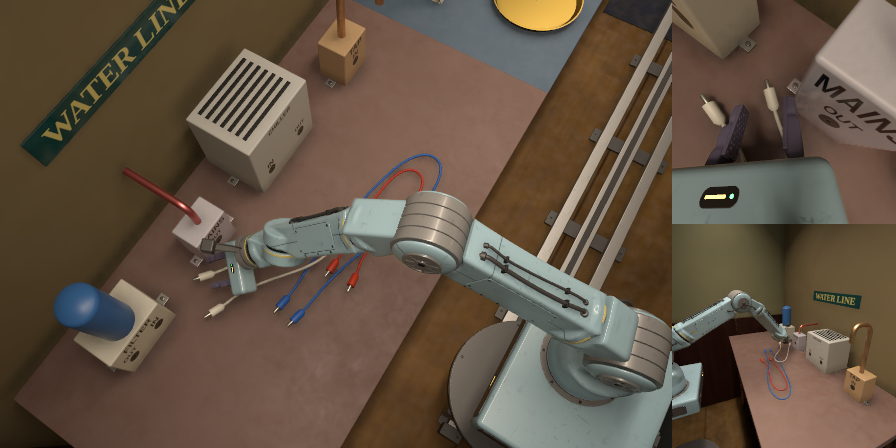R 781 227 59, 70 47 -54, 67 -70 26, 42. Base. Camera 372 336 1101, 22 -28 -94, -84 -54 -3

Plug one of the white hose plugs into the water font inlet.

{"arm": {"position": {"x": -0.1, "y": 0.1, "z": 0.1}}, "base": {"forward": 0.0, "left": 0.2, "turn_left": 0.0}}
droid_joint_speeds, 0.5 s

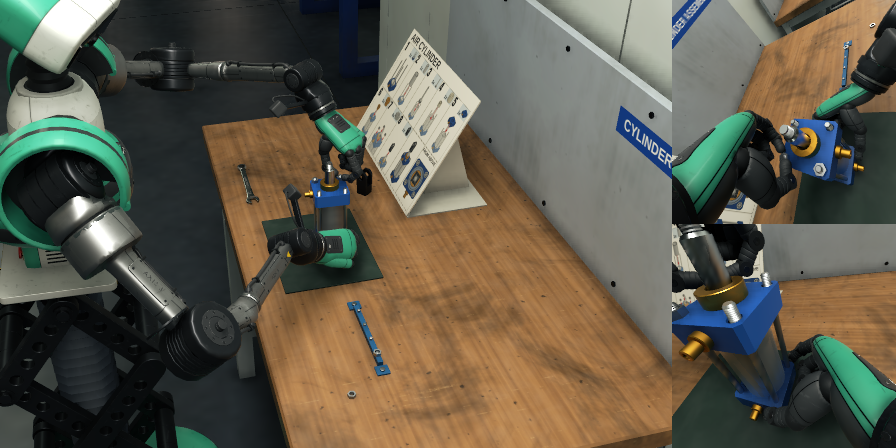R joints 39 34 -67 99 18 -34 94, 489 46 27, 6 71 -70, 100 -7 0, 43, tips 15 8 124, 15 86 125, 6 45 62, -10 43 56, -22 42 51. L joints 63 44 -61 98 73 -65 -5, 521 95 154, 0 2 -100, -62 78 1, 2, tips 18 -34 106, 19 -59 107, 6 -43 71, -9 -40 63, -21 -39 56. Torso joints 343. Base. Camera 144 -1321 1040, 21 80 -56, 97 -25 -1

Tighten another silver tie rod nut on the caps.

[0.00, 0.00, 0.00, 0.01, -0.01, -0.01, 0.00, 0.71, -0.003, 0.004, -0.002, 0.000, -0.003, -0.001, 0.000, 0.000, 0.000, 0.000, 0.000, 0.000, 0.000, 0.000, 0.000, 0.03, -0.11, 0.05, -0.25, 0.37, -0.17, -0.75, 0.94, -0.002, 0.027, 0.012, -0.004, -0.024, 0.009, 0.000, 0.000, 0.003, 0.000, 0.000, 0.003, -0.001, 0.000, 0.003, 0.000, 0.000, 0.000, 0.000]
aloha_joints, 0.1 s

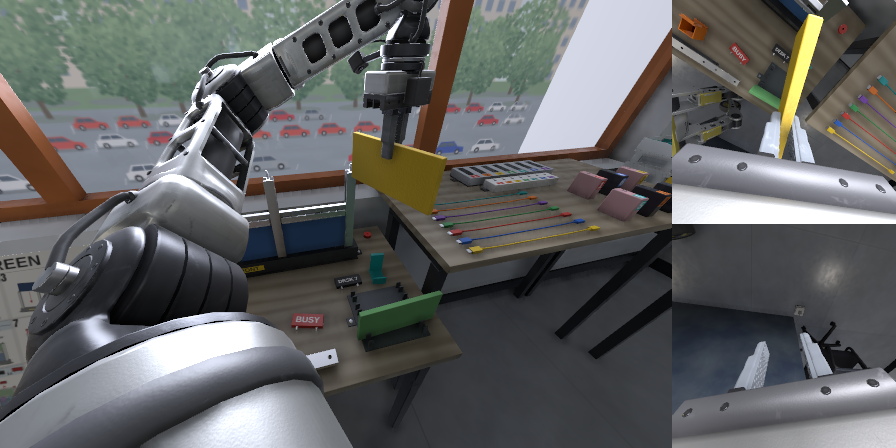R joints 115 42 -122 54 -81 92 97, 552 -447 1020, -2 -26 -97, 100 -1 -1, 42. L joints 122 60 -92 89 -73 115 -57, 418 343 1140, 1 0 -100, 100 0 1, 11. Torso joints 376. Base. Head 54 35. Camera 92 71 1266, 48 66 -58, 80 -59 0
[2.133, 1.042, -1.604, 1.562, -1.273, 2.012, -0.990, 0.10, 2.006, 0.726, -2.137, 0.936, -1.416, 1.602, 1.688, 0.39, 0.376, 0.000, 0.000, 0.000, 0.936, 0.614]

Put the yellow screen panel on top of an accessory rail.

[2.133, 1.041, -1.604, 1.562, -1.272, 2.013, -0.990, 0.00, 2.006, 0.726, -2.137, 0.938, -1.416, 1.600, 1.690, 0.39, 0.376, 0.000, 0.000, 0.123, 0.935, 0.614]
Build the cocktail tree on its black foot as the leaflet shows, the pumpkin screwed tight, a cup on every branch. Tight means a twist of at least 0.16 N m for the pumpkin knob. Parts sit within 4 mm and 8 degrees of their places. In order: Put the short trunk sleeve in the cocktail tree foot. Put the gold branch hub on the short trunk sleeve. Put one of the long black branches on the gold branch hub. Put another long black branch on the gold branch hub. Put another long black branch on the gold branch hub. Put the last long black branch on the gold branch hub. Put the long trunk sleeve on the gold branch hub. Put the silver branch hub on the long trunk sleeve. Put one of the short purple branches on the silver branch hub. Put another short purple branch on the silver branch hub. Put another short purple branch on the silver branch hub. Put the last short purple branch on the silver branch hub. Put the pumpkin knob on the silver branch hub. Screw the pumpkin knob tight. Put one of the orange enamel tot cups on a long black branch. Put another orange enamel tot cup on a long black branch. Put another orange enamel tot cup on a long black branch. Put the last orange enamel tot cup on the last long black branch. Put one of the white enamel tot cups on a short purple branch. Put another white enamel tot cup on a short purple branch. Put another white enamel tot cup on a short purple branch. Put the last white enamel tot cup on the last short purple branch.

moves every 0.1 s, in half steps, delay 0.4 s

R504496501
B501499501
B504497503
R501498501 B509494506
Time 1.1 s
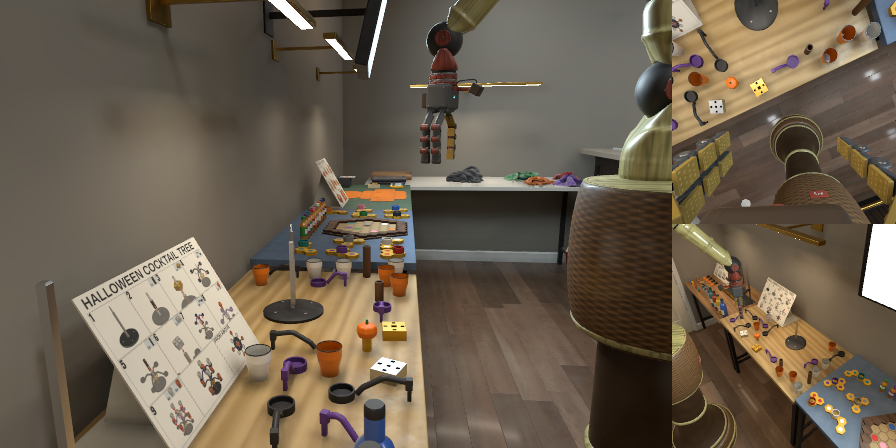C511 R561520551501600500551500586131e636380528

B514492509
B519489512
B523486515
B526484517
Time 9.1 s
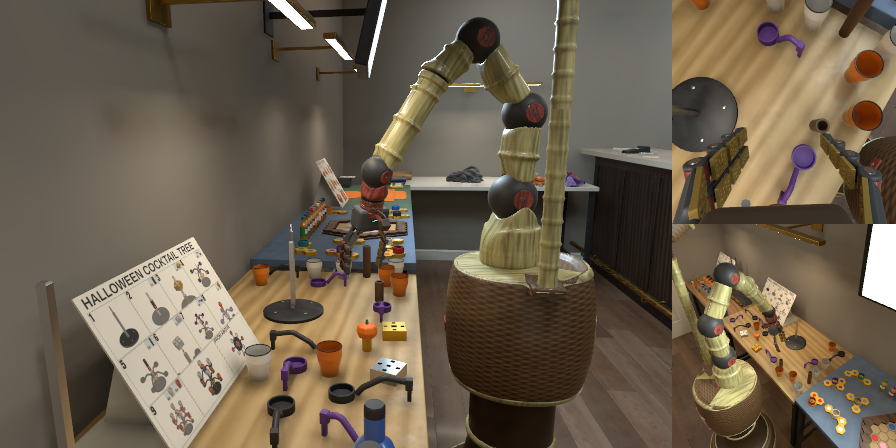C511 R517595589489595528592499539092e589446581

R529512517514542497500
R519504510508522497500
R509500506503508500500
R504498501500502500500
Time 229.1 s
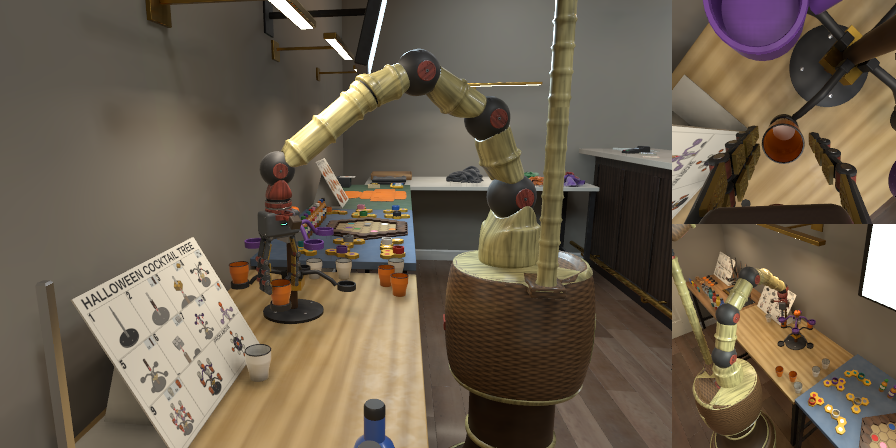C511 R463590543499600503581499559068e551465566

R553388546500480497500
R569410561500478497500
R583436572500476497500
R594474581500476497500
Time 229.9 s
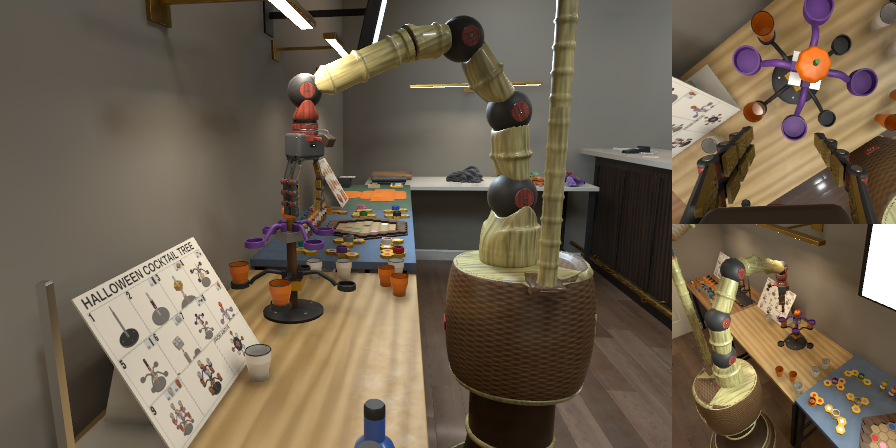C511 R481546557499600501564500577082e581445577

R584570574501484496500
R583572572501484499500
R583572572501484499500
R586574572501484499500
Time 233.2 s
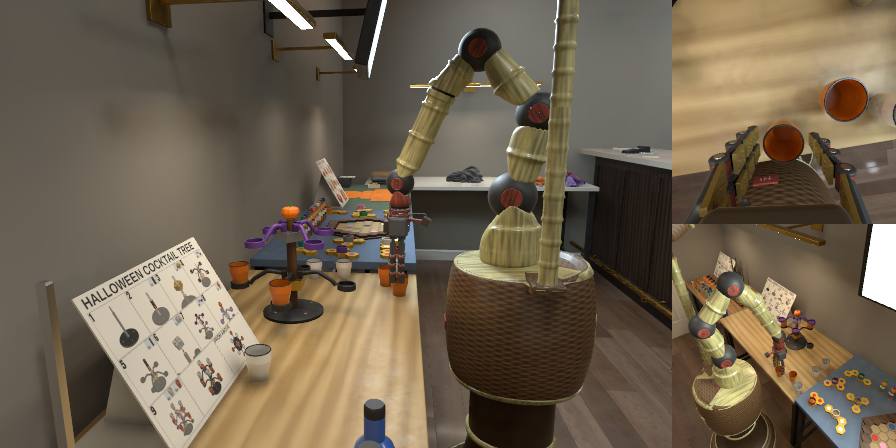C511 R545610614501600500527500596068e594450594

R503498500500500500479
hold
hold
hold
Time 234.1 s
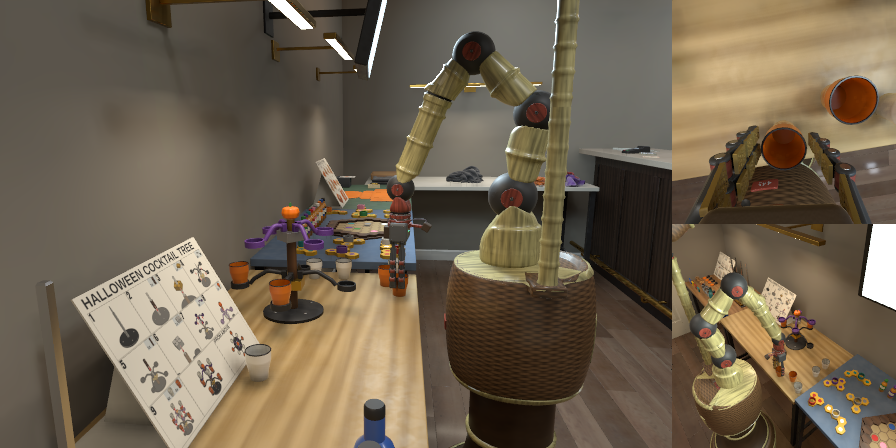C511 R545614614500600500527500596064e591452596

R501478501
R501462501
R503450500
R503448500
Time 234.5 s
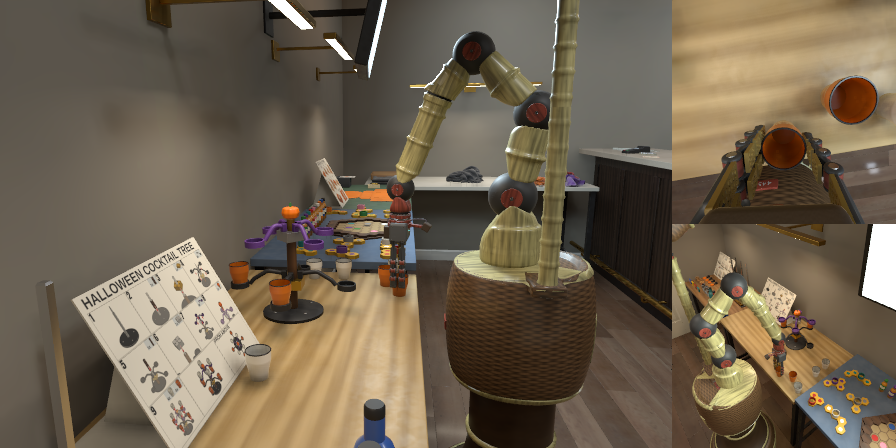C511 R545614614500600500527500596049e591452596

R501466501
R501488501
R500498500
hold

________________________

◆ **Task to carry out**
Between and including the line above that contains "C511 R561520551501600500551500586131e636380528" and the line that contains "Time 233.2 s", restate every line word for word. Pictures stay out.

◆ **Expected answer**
C511 R561520551501600500551500586131e636380528

B514492509
B519489512
B523486515
B526484517
Time 9.1 s
C511 R517595589489595528592499539092e589446581

R529512517514542497500
R519504510508522497500
R509500506503508500500
R504498501500502500500
Time 229.1 s
C511 R463590543499600503581499559068e551465566

R553388546500480497500
R569410561500478497500
R583436572500476497500
R594474581500476497500
Time 229.9 s
C511 R481546557499600501564500577082e581445577

R584570574501484496500
R583572572501484499500
R583572572501484499500
R586574572501484499500
Time 233.2 s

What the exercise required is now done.